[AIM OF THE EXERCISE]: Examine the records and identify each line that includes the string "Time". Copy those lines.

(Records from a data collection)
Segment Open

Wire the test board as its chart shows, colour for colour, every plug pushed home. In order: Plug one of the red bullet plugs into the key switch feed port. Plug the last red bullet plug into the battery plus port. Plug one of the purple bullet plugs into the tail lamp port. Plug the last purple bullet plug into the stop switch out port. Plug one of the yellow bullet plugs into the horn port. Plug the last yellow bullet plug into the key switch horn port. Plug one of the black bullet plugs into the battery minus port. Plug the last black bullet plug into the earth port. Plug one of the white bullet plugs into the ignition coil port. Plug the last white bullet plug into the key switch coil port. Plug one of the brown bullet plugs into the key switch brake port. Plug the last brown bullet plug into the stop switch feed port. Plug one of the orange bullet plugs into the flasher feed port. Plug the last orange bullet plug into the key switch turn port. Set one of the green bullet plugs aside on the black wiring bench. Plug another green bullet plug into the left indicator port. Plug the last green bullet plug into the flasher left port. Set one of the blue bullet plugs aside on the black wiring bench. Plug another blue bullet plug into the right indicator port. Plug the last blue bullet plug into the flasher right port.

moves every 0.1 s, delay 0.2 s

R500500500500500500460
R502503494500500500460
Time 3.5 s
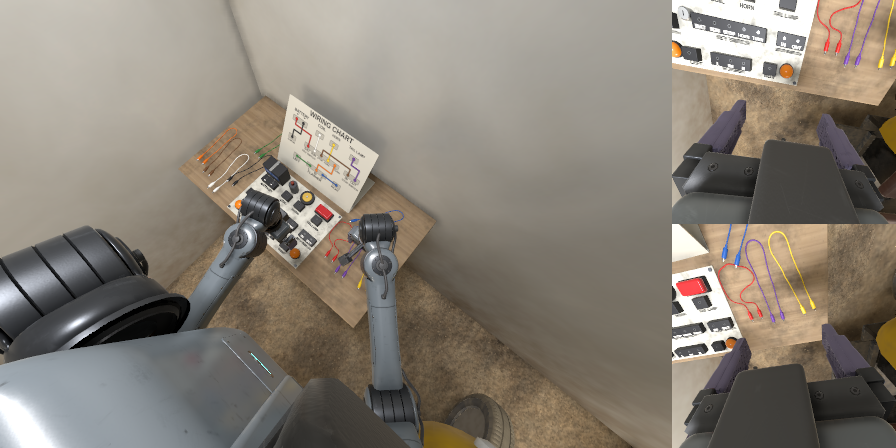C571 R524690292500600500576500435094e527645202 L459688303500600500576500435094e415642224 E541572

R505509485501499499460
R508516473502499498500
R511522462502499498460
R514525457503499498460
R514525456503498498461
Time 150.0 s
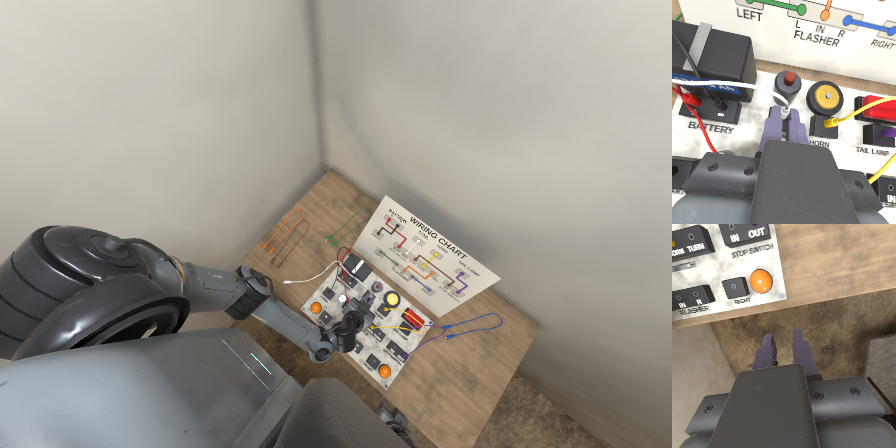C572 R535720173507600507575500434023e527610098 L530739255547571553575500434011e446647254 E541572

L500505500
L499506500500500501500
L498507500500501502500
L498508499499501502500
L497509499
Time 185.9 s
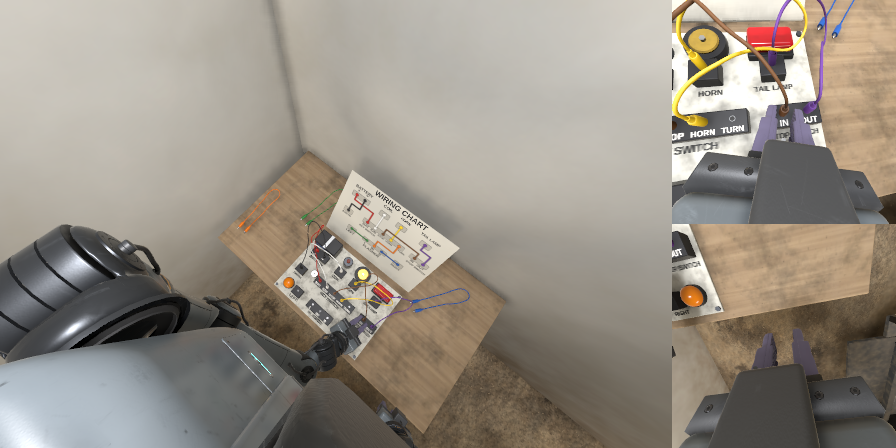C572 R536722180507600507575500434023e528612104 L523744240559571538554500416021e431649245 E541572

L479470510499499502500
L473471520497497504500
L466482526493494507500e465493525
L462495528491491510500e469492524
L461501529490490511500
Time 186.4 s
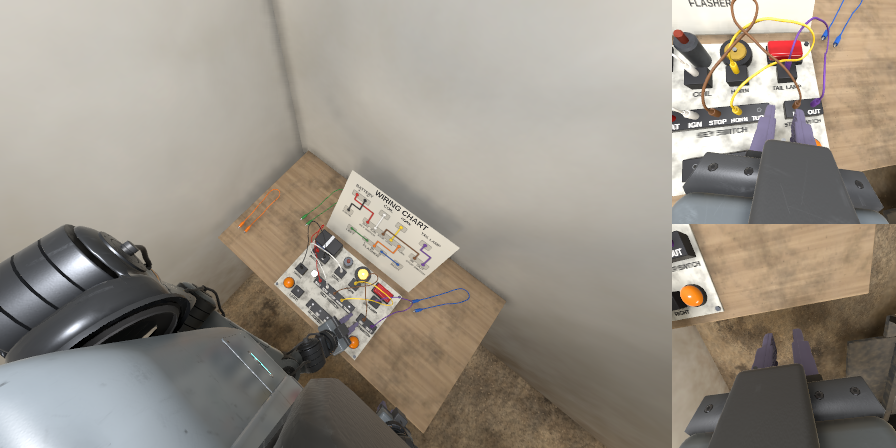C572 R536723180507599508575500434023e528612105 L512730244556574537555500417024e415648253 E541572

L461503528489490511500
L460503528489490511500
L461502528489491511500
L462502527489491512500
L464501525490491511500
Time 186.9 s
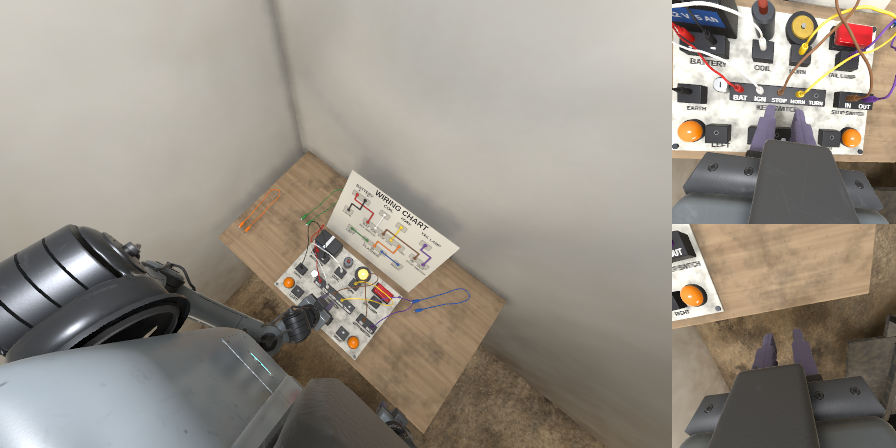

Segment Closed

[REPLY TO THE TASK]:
Time 3.5 s
Time 150.0 s
Time 185.9 s
Time 186.4 s
Time 186.9 s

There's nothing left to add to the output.